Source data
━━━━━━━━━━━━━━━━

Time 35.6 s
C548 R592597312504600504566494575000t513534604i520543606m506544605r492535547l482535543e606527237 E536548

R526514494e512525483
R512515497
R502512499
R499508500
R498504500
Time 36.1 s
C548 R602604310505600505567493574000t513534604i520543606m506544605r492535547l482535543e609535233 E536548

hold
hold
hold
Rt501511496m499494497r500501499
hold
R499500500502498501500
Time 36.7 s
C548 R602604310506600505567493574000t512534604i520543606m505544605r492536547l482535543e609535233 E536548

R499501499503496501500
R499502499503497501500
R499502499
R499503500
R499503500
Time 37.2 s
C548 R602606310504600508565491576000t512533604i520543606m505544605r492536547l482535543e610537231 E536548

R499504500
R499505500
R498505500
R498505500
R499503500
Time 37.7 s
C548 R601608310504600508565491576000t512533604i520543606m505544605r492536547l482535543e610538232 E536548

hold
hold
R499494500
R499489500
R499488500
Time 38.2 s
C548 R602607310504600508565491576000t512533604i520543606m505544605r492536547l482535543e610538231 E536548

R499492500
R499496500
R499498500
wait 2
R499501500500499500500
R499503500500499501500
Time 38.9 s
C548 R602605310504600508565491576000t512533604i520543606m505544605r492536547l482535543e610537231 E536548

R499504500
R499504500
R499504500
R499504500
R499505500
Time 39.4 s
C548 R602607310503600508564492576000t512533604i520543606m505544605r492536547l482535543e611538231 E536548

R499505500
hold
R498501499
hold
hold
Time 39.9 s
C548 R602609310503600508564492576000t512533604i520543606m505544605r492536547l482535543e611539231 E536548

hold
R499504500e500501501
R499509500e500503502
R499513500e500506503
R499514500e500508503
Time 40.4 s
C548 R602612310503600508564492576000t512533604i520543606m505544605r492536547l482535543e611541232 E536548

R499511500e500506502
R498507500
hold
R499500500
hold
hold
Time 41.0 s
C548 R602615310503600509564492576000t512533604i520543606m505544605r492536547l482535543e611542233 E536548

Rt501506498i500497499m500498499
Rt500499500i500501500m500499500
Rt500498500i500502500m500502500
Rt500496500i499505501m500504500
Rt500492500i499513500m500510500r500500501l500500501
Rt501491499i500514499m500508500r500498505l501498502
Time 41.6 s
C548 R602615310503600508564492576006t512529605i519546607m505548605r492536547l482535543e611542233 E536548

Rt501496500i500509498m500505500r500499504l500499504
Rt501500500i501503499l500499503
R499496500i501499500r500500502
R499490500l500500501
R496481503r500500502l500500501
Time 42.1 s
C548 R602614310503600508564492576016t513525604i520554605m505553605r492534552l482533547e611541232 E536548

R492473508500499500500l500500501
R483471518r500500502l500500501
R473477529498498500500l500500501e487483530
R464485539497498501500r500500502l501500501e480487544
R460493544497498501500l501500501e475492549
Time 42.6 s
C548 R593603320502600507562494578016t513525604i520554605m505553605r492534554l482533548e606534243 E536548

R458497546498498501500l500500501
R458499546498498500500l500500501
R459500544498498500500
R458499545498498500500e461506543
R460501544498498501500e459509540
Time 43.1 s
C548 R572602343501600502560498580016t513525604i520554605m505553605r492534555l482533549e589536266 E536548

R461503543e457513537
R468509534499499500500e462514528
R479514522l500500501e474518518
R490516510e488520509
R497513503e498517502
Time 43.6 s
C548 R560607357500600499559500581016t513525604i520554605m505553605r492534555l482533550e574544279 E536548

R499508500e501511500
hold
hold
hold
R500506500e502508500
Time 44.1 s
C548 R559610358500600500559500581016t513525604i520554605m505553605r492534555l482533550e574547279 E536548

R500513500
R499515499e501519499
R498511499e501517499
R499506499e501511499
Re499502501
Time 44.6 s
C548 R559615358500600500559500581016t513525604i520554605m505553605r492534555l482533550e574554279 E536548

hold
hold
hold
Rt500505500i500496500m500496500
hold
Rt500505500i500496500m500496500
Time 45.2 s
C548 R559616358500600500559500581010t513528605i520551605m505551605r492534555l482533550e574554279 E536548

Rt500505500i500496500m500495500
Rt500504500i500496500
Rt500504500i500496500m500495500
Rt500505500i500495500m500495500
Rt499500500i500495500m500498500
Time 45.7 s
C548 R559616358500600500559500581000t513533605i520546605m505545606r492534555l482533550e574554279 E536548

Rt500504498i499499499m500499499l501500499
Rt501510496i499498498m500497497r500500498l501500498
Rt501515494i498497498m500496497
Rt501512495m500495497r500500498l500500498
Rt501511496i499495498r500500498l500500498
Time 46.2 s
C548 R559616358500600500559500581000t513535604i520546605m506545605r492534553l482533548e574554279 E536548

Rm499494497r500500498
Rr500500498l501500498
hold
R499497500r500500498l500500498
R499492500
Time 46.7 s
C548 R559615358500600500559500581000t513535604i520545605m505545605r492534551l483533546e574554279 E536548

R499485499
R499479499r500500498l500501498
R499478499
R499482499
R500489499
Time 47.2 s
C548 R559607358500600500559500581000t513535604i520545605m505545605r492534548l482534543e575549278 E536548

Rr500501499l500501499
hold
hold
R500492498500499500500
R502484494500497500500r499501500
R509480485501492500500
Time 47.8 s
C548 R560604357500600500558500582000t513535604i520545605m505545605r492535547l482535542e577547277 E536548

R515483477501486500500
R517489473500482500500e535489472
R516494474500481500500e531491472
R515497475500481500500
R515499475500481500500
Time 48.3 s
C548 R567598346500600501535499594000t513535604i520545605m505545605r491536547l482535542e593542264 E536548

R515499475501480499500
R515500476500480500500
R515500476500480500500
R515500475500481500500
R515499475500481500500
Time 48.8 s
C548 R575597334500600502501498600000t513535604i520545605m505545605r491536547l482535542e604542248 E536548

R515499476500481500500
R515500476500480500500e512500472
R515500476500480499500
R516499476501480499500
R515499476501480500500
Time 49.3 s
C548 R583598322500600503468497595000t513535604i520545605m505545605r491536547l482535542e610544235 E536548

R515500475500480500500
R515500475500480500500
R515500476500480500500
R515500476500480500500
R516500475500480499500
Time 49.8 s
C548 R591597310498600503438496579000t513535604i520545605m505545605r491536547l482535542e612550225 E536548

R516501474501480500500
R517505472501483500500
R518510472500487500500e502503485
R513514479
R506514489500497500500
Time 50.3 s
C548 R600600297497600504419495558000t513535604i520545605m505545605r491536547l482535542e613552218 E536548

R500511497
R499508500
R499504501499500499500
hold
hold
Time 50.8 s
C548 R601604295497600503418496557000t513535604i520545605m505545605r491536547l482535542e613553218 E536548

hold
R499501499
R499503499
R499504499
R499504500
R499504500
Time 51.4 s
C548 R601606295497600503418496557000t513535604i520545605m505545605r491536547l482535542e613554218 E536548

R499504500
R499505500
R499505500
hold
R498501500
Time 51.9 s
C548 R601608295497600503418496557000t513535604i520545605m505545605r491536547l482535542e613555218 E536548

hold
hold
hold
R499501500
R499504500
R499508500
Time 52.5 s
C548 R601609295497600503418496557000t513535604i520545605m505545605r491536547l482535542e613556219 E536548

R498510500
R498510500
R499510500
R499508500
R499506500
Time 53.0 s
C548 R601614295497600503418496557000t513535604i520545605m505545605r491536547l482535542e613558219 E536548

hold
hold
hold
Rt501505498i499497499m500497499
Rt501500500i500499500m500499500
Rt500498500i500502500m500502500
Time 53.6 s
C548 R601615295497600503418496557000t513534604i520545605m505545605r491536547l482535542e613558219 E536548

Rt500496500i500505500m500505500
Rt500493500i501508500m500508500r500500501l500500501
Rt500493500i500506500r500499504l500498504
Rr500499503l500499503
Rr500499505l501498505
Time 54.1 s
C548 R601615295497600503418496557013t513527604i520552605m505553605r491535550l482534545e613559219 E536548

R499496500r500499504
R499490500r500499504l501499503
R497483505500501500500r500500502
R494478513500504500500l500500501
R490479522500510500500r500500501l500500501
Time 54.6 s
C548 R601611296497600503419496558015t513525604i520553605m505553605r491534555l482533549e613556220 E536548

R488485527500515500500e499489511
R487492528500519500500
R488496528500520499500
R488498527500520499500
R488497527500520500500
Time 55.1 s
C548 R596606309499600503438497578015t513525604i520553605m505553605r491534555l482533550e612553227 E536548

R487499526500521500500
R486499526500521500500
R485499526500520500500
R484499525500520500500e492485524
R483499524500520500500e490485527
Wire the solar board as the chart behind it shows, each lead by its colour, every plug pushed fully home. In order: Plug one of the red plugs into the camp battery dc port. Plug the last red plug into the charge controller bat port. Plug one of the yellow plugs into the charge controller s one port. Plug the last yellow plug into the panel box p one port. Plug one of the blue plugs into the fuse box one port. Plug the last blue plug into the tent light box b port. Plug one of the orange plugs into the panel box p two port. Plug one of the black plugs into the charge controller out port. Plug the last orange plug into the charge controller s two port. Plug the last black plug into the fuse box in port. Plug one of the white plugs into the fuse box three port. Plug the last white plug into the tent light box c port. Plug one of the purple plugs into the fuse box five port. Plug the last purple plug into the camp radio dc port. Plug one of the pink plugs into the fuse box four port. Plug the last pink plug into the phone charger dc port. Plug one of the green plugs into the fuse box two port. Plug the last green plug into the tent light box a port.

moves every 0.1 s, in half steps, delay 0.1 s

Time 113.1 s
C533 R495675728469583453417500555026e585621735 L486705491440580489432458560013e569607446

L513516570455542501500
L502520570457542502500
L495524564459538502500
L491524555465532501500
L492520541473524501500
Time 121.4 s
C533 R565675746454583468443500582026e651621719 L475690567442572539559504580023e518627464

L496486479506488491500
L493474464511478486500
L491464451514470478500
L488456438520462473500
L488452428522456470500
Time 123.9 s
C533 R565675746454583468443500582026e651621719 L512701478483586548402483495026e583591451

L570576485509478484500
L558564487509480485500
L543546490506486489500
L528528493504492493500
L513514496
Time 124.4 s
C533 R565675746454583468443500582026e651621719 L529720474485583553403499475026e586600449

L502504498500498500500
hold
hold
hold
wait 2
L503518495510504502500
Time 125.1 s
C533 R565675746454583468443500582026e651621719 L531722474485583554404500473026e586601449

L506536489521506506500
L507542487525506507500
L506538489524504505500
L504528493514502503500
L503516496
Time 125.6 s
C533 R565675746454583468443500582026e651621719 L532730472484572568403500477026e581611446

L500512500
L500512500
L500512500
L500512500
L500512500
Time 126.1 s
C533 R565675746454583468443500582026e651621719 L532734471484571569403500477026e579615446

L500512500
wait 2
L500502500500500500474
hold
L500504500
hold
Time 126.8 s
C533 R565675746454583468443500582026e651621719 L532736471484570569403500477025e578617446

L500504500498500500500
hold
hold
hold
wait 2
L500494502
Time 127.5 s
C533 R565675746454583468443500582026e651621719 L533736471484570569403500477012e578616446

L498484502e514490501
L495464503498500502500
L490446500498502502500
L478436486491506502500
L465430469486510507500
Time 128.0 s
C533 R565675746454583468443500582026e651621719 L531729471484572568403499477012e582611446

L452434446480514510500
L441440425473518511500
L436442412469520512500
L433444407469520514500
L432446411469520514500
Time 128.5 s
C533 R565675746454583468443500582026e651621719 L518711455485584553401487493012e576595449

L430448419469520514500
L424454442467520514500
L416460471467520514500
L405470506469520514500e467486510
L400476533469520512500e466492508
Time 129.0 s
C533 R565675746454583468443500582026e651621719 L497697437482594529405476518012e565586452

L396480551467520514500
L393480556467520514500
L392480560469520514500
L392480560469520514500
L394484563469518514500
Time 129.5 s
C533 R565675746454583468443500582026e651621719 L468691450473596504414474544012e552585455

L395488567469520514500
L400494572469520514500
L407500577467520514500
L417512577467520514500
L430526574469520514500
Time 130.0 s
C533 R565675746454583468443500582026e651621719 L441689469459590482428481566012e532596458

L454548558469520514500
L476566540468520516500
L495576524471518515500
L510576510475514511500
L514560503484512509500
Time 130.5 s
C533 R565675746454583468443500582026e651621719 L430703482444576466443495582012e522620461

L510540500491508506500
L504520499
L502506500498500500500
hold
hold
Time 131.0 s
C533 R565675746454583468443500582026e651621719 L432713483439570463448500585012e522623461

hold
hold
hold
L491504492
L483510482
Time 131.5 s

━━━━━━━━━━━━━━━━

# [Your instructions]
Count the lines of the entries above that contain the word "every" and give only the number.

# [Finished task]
2